Africa's 1980s: The Intersection of Art, Politics, Economics, and the Social

Feedback Art Africa And The 1980s.
The 1980s was a phenomenal decade in Africa. Its significance, however, has yet to be rigorously and expansively examined as an art historical inquiry and to a lesser degree, in conventional history. Feedback: Art, Africa, and the Eighties, a curatorial collaboration between the Hood Museum of Art, Dartmouth College, Hanover, New Hampshire, United States and Iwalewahaus, University of Bayreuth, Bayreuth, Germany, underscores the importance of that decade in Africa in the context of global art modernism. An in-depth, art-centered study of the 1980s in Africa, Feedback addresses the social, political, and economic realities in Africa in the 1980s through the creative visions of artists, then and now. The 1980s was a period of transition in the fields of culture and the arts as many African countries grappled with the vicious cycles of nation building; moving from the promises of political independence to the nightmarish realism of the postcolonial. From east, southern, west, north, and central Africa, the 1980s presented an increasingly dystopian vision defined by among others: social uprisings, protests, civil conflicts, coups d'état, military and civilian dictatorships, austerity measures, famine, and also marked the final demise of political colonialism in Africa, and minority rule in Southern Africa in particular. It was also the final decade of global political jousting understood as the Cold War. Many African countries, though claiming non-alignment, were a playground for the Western and Eastern blocs to try out social and political experiments often with catastrophic economic consequences. The shift from the Keynesian model of economic development to the neoliberal order in many countries at the dictate of western-based multilateral institutions such as the IMF and World Bank, understood as Structural Adjustment Programs, perhaps, more than any other factor of change, restructured the relationship between the postcolonial state and citizens and vice-versa.

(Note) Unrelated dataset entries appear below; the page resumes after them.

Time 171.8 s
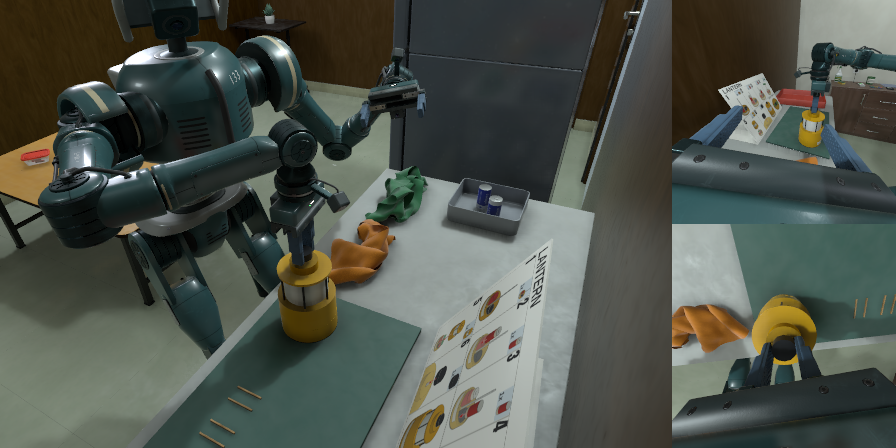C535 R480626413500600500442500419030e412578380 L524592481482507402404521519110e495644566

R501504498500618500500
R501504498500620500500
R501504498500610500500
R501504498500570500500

To try to explain the significance of that period in Africa's political history and art historical scholarship, the exhibition considers artists' responses to or engagement with some of the aforementioned key events that defined the decade. The impact of these events in shaping material conditions in Africa starting in the 1980s must not be understated. In contrast to the early postcolonial decades of the 1960s and 1970s, when African modernist artists embraced a decolonizing aesthetic that involved strategic appropriations and the combination of indigenous and external art traditions as part of the collective attempt at nation-building, in the 1980s several artists began to address the failures of the postcolonial state. The focus on social, political, and economic issues, in addition to responses to globalization and international mobility, subsequently gave rise to new forms of artistic production in Africa, especially from the 1990s onward.
The exhibition's complex narrative highlights a tapestry of perspectives in works by artists at different stages in their professional careers, drawn from countries spread across East, North, West, Central, and Southern Africa. Some of the artists were very young in the 1980s and explore the decade from a temporal and critical distance, albeit subjectively. Their contemporary responses is presented in dialogue with works produced during the 1980s. With this curatorial approach, Feedback maps the trajectory of artistic vocabularies and complementary discourses in the 1980s, tracing its impact on post-1990 contemporary African art through the works of an exciting array of artists.
Ugochukwu-Smooth C. Nzewi is Curator of Feedback: Art, Africa, and the Eighties and Senior Researcher in the Project African Art History and the Formation of a Modern Aesthetic. Nzewi is also the Curator of African Art at the Hood Museum, Dartmouth College, New Hampshire, USA.